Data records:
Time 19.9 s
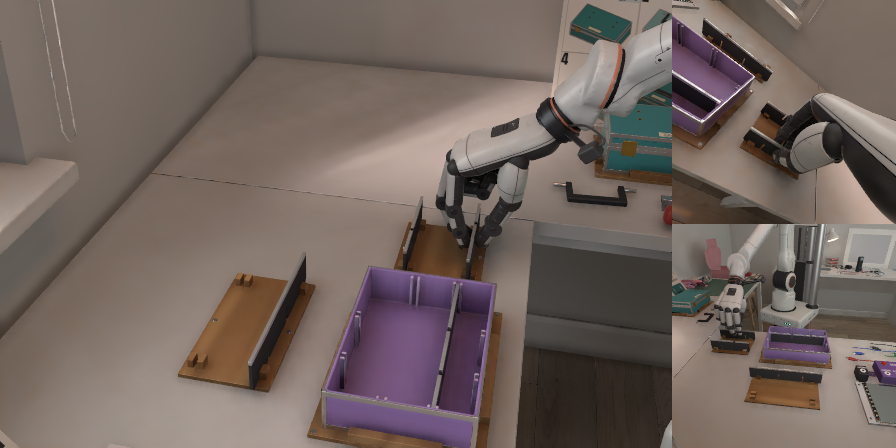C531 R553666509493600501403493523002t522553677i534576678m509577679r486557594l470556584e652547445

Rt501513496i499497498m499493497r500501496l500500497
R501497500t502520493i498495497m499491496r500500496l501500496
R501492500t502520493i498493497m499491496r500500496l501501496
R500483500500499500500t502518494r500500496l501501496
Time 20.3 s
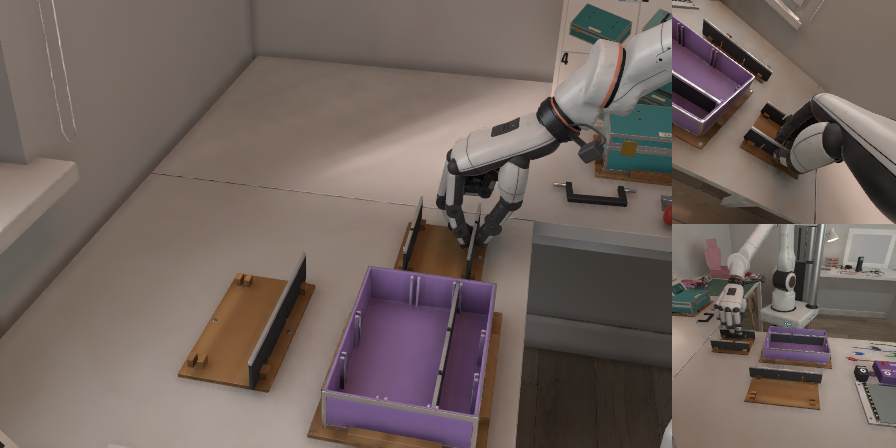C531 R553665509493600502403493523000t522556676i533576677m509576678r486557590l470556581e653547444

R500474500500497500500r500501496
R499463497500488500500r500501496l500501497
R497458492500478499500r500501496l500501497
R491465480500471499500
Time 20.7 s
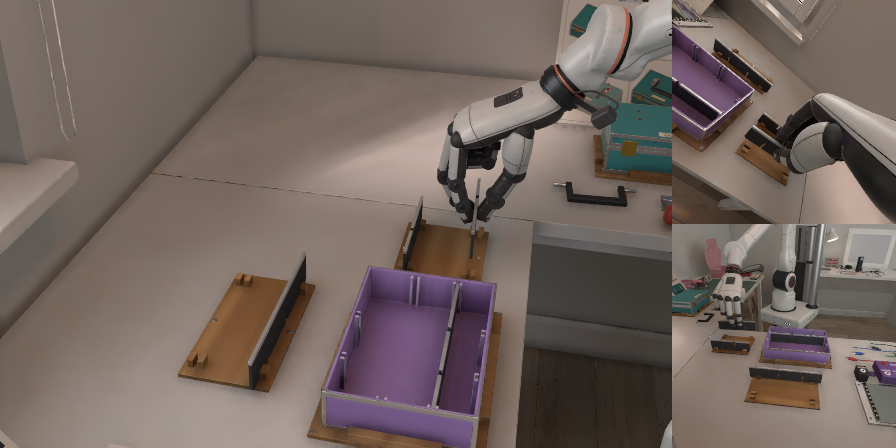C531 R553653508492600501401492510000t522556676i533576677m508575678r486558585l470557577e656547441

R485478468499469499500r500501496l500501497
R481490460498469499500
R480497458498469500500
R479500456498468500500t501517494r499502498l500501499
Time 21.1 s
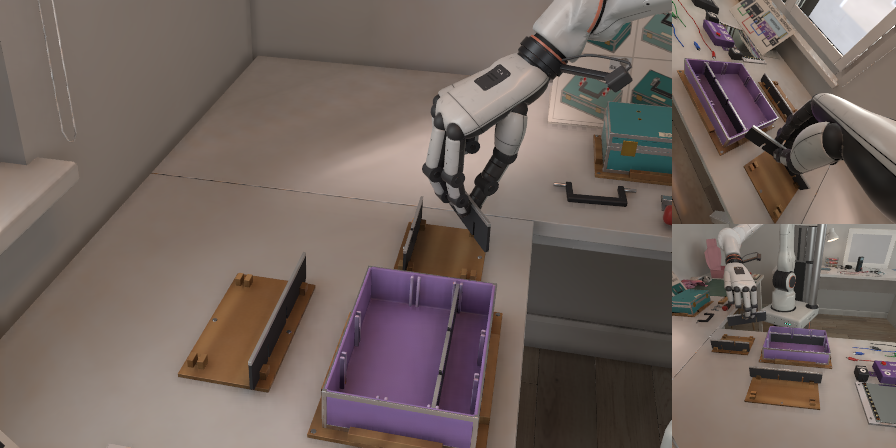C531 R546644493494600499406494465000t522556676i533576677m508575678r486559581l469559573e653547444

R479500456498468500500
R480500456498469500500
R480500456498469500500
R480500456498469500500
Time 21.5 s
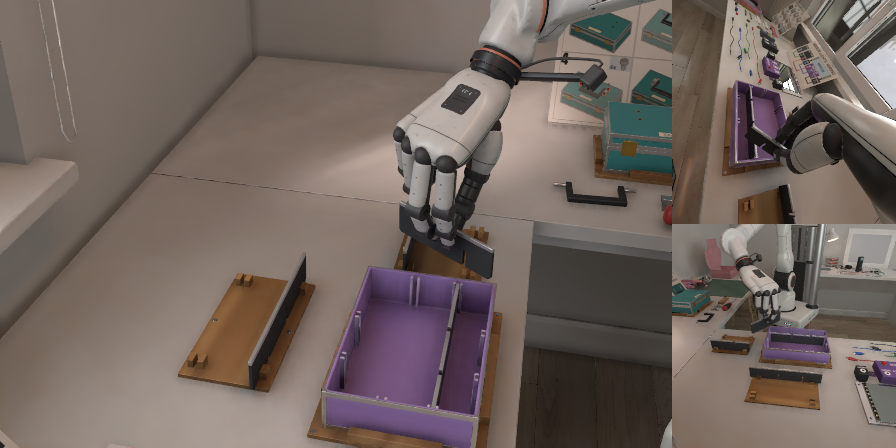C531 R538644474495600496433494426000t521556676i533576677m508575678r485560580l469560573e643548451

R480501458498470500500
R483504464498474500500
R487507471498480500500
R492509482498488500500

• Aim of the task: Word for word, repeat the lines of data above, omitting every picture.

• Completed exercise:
Time 19.9 s
C531 R553666509493600501403493523002t522553677i534576678m509577679r486557594l470556584e652547445

Rt501513496i499497498m499493497r500501496l500500497
R501497500t502520493i498495497m499491496r500500496l501500496
R501492500t502520493i498493497m499491496r500500496l501501496
R500483500500499500500t502518494r500500496l501501496
Time 20.3 s
C531 R553665509493600502403493523000t522556676i533576677m509576678r486557590l470556581e653547444

R500474500500497500500r500501496
R499463497500488500500r500501496l500501497
R497458492500478499500r500501496l500501497
R491465480500471499500
Time 20.7 s
C531 R553653508492600501401492510000t522556676i533576677m508575678r486558585l470557577e656547441

R485478468499469499500r500501496l500501497
R481490460498469499500
R480497458498469500500
R479500456498468500500t501517494r499502498l500501499
Time 21.1 s
C531 R546644493494600499406494465000t522556676i533576677m508575678r486559581l469559573e653547444

R479500456498468500500
R480500456498469500500
R480500456498469500500
R480500456498469500500
Time 21.5 s
C531 R538644474495600496433494426000t521556676i533576677m508575678r485560580l469560573e643548451

R480501458498470500500
R483504464498474500500
R487507471498480500500
R492509482498488500500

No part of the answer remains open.